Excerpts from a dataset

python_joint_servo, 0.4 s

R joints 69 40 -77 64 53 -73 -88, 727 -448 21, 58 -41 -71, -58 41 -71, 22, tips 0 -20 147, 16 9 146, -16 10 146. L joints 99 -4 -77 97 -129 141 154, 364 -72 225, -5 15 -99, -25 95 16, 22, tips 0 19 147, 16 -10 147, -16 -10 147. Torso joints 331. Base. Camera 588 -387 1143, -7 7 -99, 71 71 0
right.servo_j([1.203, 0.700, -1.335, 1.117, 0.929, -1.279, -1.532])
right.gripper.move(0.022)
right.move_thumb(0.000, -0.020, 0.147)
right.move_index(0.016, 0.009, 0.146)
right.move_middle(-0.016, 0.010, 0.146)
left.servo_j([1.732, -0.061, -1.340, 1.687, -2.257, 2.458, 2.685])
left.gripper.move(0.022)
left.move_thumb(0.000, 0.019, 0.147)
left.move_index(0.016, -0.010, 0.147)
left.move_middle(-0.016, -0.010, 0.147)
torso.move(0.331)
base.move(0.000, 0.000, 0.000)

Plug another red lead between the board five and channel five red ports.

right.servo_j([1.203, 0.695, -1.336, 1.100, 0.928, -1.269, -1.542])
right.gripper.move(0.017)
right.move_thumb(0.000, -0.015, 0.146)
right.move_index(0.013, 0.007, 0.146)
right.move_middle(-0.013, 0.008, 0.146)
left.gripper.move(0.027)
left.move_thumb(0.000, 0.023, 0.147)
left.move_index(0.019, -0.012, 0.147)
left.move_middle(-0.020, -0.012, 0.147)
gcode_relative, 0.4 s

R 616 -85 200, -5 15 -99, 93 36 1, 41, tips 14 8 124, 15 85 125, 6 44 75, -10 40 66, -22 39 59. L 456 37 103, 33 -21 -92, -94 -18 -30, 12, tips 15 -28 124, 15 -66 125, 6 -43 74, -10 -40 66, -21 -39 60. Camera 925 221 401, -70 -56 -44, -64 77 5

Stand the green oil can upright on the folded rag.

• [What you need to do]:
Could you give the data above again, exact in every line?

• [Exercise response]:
python_joint_servo, 0.4 s

R joints 69 40 -77 64 53 -73 -88, 727 -448 21, 58 -41 -71, -58 41 -71, 22, tips 0 -20 147, 16 9 146, -16 10 146. L joints 99 -4 -77 97 -129 141 154, 364 -72 225, -5 15 -99, -25 95 16, 22, tips 0 19 147, 16 -10 147, -16 -10 147. Torso joints 331. Base. Camera 588 -387 1143, -7 7 -99, 71 71 0
right.servo_j([1.203, 0.700, -1.335, 1.117, 0.929, -1.279, -1.532])
right.gripper.move(0.022)
right.move_thumb(0.000, -0.020, 0.147)
right.move_index(0.016, 0.009, 0.146)
right.move_middle(-0.016, 0.010, 0.146)
left.servo_j([1.732, -0.061, -1.340, 1.687, -2.257, 2.458, 2.685])
left.gripper.move(0.022)
left.move_thumb(0.000, 0.019, 0.147)
left.move_index(0.016, -0.010, 0.147)
left.move_middle(-0.016, -0.010, 0.147)
torso.move(0.331)
base.move(0.000, 0.000, 0.000)

Plug another red lead between the board five and channel five red ports.

right.servo_j([1.203, 0.695, -1.336, 1.100, 0.928, -1.269, -1.542])
right.gripper.move(0.017)
right.move_thumb(0.000, -0.015, 0.146)
right.move_index(0.013, 0.007, 0.146)
right.move_middle(-0.013, 0.008, 0.146)
left.gripper.move(0.027)
left.move_thumb(0.000, 0.023, 0.147)
left.move_index(0.019, -0.012, 0.147)
left.move_middle(-0.020, -0.012, 0.147)
gcode_relative, 0.4 s

R 616 -85 200, -5 15 -99, 93 36 1, 41, tips 14 8 124, 15 85 125, 6 44 75, -10 40 66, -22 39 59. L 456 37 103, 33 -21 -92, -94 -18 -30, 12, tips 15 -28 124, 15 -66 125, 6 -43 74, -10 -40 66, -21 -39 60. Camera 925 221 401, -70 -56 -44, -64 77 5

Stand the green oil can upright on the folded rag.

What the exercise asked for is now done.